İkinci vecih îtibariyle ve bilhassa ubudiyyete müteveccih acz ve fakr cihetinde pek büyük bir vüs’ati var. Pek büyük bir ehemmiyeti bulunuyor. Çünki Fâtır-ı Hakîm, insanın mahiyet-i mâneviyyesinde nihayetsiz azîm bir acz ve hadsiz cesîm bir fakr dercetmiştir. Tâ ki, kudreti nihayetsiz bir Kadîr-i Rahîm ve gınası nihayetsiz bir Ganiyy-i Kerîm bir Zâtın hadsiz tecelliyatına câmi’ geniş bir âyine olsun.
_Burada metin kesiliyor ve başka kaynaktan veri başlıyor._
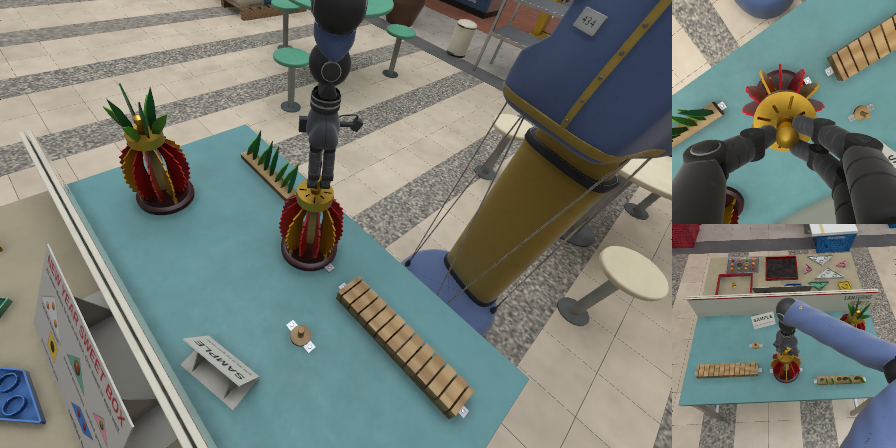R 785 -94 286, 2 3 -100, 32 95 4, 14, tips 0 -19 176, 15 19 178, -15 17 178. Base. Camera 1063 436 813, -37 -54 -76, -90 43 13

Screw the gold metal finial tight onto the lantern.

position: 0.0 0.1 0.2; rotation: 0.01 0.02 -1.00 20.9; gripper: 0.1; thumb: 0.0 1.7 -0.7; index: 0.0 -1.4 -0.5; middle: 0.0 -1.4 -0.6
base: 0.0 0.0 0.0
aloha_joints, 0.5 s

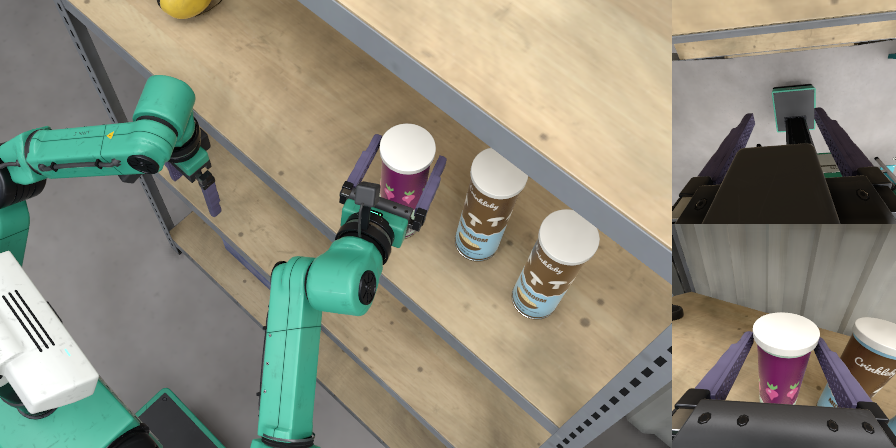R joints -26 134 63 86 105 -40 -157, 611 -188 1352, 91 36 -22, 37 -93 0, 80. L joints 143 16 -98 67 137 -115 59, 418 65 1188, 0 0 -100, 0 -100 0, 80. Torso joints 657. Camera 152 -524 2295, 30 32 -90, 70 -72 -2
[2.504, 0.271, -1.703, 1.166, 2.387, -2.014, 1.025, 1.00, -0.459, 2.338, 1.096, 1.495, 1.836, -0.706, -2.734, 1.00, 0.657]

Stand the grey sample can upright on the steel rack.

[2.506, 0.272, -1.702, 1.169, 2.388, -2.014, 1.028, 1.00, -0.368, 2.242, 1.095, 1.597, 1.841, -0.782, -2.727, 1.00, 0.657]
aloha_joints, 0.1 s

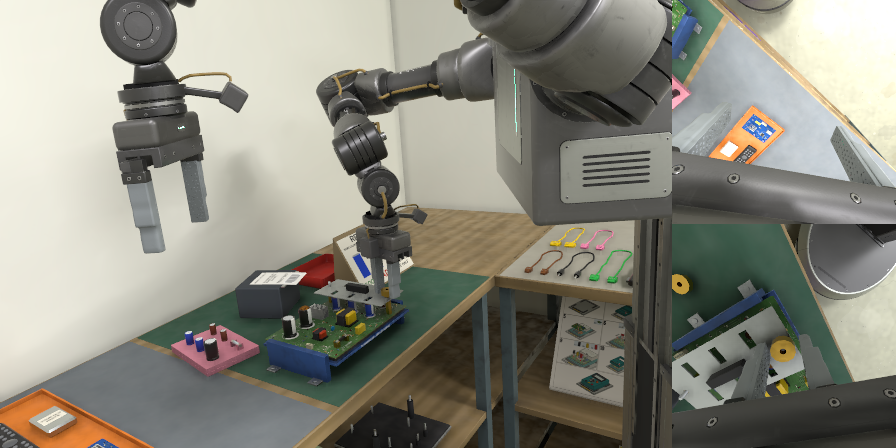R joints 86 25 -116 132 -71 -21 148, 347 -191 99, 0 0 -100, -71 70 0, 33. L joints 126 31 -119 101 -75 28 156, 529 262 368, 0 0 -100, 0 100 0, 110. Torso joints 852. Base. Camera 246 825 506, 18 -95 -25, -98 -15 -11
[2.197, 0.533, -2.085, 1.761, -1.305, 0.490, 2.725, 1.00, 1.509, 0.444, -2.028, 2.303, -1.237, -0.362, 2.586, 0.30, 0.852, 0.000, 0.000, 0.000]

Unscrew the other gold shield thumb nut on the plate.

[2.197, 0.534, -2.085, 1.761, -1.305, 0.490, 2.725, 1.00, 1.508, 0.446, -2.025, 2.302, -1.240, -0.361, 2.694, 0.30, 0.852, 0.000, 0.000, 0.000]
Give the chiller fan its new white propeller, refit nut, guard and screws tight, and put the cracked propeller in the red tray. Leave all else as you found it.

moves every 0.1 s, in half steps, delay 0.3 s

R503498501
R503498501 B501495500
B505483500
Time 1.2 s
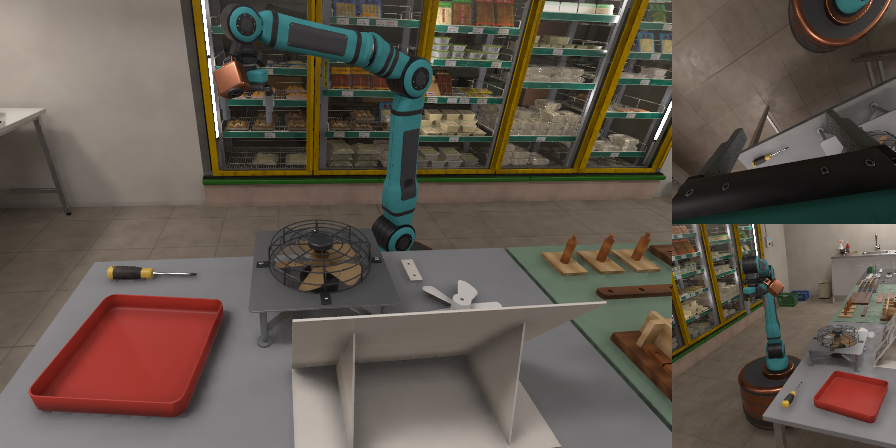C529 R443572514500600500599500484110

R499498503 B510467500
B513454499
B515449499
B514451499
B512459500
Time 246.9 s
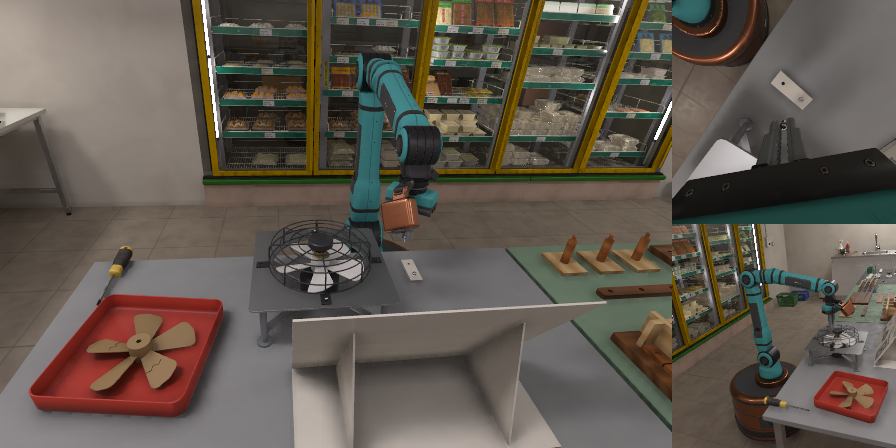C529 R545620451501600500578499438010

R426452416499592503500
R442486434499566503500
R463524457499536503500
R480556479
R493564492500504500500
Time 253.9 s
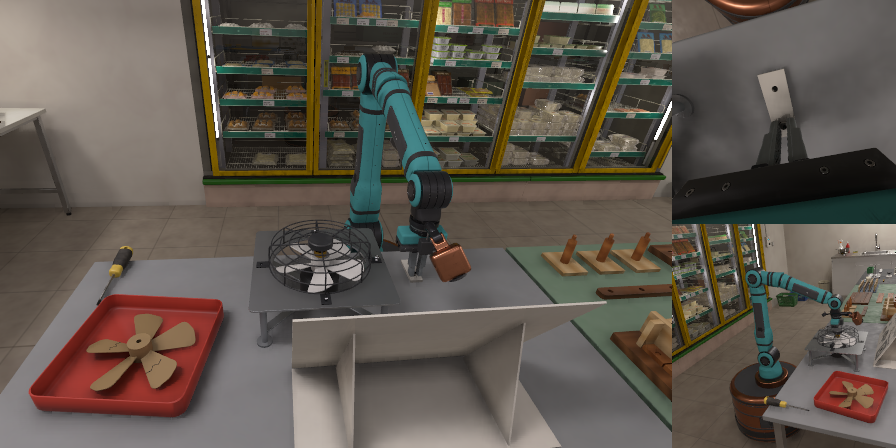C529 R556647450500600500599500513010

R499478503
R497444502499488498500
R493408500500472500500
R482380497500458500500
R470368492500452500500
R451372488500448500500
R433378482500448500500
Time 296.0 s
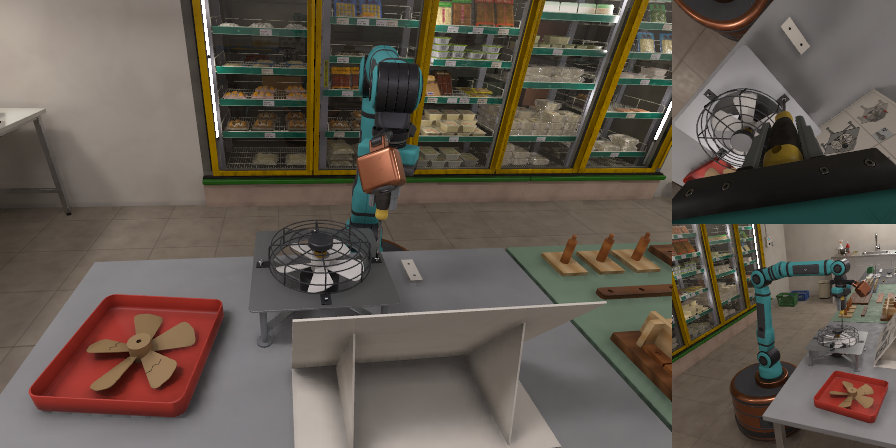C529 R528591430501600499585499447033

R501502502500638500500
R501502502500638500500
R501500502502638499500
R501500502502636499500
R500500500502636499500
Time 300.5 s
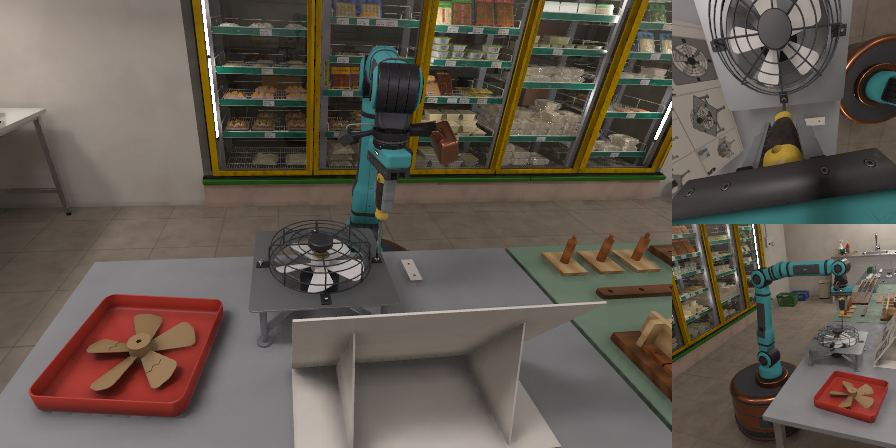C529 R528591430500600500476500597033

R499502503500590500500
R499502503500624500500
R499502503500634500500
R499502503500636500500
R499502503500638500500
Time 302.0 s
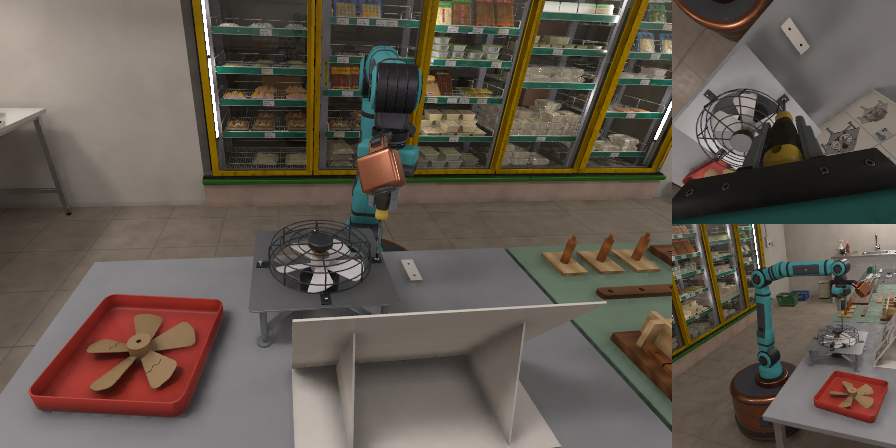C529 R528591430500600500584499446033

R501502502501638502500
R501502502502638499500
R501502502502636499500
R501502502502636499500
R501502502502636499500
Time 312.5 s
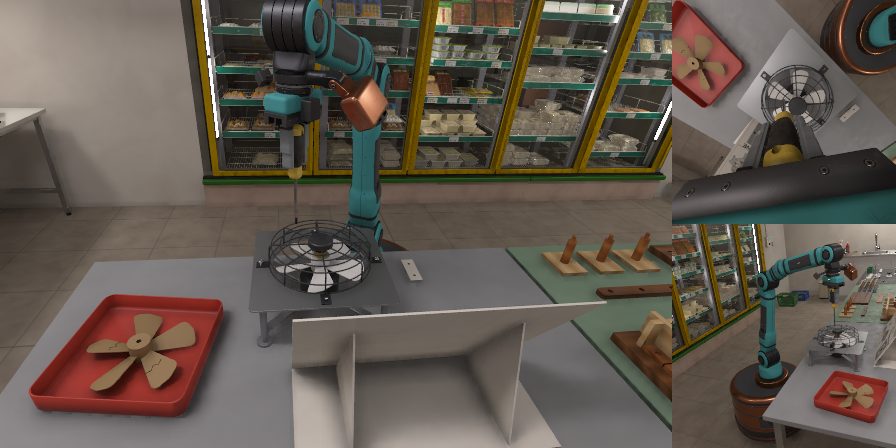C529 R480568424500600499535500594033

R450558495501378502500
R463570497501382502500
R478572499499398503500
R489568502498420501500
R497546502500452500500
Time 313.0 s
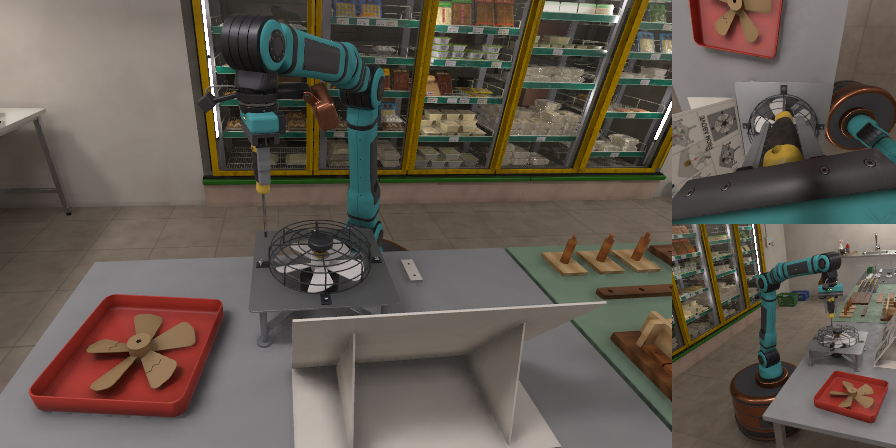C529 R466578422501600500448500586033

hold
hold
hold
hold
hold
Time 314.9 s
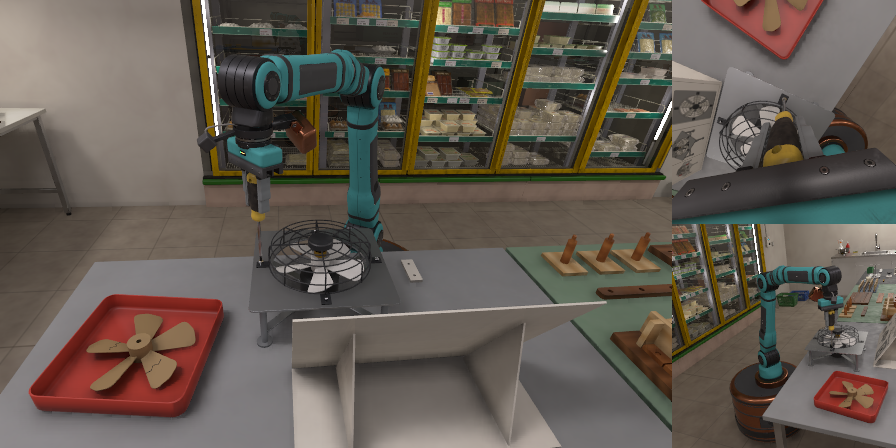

Evet insan bir çekirdeğe benzer. Nasılki o çekirdeğe kudretten mânevî ve ehemmiyetli cihazat ve kaderden ince ve kıymetli proğram verilmiş. Tâ ki, toprak altında çalışıp, tâ o dar âlemden çıkıp, geniş olan hava âlemine girip, Hâlıkından istidad lisanıyla bir ağaç
(Orjinal Sayfa:336)
olmasını isteyip, kendine lâyık bir kemâl bulsun. Eğer o çekirdek, sû’-i mizacından dolayı ona verilen cihâzât-ı mânevîyyeyi, toprak altında Bâzı mevadd-ı muzırrâyı celbine sarfetse; o dar yerde kısa bir zamanda faidesiz tefessüh edip çürüyecektir. Eğer o çekirdek, o mânevî cihazatını فَالِقُاْلحَبِّوَالنَّوَى nın emr-i tekvinîsini imtisâl edip hüsn-ü istimâl etse; o dar âlemden çıkacak, meyvedâr koca bir ağaç olmakla küçücük cüz’î hakikatı ve ruh-u mânevîsi, büyük bir hakikat-ı külliye Sûretini alacaktır. İşte aynen onun gibi; insanın mahiyetine, kudretten ehemmiyetli cihâzât ve kaderden kıymetli proğramlar tevdi edilmiş. Eğer insan, şu dar âlem-i arzîde, hayat-ı dünyyeviye toprağı altında o cihazat-ı mâneviyyesini nefsin hevesâtına sarfetse; bozulan çekirdek gibi bir cüz’î telezzüz için kısa bir ömürde, dar bir yerde ve sıkıntılı bir halde çürüyüp tefessüh ederek, mes’uliyyet-i mâneviyyeyi bedbaht ruhuna yüklenecek, şu dünyadan göçüp gidecektir.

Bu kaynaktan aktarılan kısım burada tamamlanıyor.